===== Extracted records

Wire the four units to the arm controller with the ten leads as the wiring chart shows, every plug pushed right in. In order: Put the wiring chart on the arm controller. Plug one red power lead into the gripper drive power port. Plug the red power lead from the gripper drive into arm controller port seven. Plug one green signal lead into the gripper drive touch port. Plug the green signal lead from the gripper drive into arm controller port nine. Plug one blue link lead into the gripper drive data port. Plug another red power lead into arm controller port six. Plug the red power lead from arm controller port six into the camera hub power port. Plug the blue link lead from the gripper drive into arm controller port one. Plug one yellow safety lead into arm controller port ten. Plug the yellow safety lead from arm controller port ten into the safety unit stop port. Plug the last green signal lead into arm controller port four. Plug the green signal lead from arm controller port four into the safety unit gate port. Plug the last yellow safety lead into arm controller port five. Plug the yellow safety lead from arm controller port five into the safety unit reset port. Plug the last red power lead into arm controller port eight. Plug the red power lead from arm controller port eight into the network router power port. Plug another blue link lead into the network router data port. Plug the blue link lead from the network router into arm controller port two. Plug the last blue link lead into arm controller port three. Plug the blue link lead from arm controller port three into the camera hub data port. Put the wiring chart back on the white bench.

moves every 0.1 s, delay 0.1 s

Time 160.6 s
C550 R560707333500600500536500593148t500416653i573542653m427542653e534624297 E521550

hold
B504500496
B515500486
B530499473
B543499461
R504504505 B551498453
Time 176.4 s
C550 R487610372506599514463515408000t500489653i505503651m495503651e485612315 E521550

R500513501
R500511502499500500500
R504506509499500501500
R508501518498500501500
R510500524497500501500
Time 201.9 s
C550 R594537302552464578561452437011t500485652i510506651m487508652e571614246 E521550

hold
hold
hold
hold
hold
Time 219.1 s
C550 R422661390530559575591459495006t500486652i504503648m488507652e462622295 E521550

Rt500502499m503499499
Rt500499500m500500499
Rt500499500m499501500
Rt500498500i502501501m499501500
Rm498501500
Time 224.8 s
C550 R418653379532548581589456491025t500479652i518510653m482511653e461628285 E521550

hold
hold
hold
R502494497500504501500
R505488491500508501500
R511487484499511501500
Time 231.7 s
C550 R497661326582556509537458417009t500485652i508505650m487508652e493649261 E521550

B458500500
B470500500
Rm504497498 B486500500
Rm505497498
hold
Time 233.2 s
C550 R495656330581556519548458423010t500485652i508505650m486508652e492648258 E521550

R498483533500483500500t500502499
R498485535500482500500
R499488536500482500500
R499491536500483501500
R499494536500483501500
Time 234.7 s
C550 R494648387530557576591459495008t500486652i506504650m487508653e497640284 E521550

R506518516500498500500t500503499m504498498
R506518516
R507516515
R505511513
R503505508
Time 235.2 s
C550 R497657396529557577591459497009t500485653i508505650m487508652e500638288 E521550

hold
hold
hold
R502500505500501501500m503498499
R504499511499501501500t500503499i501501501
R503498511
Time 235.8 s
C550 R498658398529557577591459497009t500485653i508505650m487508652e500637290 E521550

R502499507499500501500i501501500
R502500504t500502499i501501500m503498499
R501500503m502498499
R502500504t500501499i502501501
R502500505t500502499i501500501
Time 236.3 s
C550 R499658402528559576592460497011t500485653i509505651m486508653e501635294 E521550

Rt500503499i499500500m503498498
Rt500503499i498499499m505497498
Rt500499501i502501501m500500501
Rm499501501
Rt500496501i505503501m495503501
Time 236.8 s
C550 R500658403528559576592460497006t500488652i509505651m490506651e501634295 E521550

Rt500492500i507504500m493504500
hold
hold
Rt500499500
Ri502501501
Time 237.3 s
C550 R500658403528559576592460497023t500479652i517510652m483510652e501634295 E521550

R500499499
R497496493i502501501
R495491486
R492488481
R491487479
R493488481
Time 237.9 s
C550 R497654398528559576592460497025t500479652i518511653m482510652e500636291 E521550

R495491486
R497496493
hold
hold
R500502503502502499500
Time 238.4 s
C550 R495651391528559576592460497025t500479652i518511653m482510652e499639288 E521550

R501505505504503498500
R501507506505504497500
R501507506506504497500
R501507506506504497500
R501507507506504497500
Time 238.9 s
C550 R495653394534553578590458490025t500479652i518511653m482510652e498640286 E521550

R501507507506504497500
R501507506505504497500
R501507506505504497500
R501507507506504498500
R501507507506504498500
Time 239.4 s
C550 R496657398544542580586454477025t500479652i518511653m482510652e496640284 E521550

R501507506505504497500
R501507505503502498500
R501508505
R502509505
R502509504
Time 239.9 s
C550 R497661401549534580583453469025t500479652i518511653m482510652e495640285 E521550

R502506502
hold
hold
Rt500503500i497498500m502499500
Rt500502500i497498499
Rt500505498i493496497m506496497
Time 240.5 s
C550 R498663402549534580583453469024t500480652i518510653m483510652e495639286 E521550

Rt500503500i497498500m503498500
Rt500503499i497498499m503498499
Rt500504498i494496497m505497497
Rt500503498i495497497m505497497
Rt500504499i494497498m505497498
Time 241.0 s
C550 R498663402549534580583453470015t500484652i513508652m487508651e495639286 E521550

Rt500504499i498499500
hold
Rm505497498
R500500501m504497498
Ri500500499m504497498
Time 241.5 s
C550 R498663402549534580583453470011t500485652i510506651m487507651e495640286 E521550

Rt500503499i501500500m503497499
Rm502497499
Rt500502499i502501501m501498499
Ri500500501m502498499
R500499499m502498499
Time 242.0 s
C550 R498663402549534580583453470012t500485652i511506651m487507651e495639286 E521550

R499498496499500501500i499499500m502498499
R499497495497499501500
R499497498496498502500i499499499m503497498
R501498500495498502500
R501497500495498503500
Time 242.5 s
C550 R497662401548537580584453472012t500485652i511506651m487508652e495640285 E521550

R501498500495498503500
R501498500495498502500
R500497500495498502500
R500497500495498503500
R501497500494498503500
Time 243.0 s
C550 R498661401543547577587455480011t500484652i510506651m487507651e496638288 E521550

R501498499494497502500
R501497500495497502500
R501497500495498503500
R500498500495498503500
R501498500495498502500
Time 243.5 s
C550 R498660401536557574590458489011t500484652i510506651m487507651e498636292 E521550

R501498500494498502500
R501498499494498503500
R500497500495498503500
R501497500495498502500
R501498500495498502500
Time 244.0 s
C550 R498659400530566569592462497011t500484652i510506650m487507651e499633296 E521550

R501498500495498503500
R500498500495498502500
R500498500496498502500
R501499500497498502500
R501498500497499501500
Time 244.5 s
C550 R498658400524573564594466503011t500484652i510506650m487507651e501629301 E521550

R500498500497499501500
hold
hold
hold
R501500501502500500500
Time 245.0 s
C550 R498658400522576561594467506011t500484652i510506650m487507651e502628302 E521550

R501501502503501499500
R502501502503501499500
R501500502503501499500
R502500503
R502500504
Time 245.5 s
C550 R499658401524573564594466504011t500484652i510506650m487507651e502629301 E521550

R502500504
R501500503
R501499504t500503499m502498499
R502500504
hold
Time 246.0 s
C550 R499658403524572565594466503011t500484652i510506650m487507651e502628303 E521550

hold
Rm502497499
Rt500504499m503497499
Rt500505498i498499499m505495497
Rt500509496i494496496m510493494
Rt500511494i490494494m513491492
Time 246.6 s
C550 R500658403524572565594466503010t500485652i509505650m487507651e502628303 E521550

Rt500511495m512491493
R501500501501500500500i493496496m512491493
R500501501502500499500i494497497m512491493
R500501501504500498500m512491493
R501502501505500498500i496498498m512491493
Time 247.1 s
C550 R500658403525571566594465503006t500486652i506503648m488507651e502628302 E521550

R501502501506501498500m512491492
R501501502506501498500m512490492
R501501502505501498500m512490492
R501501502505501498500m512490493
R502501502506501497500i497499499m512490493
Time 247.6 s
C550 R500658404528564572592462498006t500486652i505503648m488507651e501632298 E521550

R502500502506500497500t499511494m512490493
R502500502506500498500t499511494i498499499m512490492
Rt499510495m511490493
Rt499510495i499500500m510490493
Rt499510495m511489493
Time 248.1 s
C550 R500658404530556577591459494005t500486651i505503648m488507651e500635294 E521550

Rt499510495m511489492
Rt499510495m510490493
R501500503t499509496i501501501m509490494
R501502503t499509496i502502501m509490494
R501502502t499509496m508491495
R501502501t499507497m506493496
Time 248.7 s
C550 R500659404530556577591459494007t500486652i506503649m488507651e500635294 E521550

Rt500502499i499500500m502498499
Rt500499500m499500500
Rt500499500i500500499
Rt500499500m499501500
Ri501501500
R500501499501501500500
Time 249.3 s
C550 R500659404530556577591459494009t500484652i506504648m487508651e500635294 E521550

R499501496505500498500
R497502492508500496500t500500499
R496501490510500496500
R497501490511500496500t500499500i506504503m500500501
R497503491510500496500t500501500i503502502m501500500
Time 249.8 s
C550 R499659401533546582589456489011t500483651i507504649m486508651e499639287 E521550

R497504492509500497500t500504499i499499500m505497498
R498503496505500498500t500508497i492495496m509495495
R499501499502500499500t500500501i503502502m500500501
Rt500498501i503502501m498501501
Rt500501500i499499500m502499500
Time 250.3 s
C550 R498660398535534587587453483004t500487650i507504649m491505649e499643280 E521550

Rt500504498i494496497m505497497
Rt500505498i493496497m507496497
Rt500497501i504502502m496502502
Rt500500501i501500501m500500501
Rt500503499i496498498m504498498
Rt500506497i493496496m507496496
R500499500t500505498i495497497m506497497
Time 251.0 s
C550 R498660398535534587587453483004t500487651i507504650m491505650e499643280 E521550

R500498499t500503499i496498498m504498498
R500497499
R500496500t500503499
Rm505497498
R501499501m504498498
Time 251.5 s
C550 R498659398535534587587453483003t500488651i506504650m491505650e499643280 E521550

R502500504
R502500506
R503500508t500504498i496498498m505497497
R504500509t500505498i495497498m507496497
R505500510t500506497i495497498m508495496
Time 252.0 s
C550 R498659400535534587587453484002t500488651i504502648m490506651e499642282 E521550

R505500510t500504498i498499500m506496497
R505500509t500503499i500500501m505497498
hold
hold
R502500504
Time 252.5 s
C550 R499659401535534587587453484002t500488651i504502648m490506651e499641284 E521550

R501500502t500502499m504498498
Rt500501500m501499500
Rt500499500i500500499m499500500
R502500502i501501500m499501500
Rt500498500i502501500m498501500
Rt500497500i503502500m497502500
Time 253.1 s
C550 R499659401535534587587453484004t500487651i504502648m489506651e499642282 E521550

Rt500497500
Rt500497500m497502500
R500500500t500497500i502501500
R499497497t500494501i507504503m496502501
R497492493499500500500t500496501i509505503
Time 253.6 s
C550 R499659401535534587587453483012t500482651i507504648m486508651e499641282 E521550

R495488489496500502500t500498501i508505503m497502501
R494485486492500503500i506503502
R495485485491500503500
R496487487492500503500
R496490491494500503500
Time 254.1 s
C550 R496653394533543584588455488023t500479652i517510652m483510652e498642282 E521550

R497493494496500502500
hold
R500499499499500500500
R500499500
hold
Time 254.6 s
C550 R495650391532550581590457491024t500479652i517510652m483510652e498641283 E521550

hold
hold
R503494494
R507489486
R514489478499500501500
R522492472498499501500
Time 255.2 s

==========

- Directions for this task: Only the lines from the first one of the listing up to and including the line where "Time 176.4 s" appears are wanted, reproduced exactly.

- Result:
Wire the four units to the arm controller with the ten leads as the wiring chart shows, every plug pushed right in. In order: Put the wiring chart on the arm controller. Plug one red power lead into the gripper drive power port. Plug the red power lead from the gripper drive into arm controller port seven. Plug one green signal lead into the gripper drive touch port. Plug the green signal lead from the gripper drive into arm controller port nine. Plug one blue link lead into the gripper drive data port. Plug another red power lead into arm controller port six. Plug the red power lead from arm controller port six into the camera hub power port. Plug the blue link lead from the gripper drive into arm controller port one. Plug one yellow safety lead into arm controller port ten. Plug the yellow safety lead from arm controller port ten into the safety unit stop port. Plug the last green signal lead into arm controller port four. Plug the green signal lead from arm controller port four into the safety unit gate port. Plug the last yellow safety lead into arm controller port five. Plug the yellow safety lead from arm controller port five into the safety unit reset port. Plug the last red power lead into arm controller port eight. Plug the red power lead from arm controller port eight into the network router power port. Plug another blue link lead into the network router data port. Plug the blue link lead from the network router into arm controller port two. Plug the last blue link lead into arm controller port three. Plug the blue link lead from arm controller port three into the camera hub data port. Put the wiring chart back on the white bench.

moves every 0.1 s, delay 0.1 s

Time 160.6 s
C550 R560707333500600500536500593148t500416653i573542653m427542653e534624297 E521550

hold
B504500496
B515500486
B530499473
B543499461
R504504505 B551498453
Time 176.4 s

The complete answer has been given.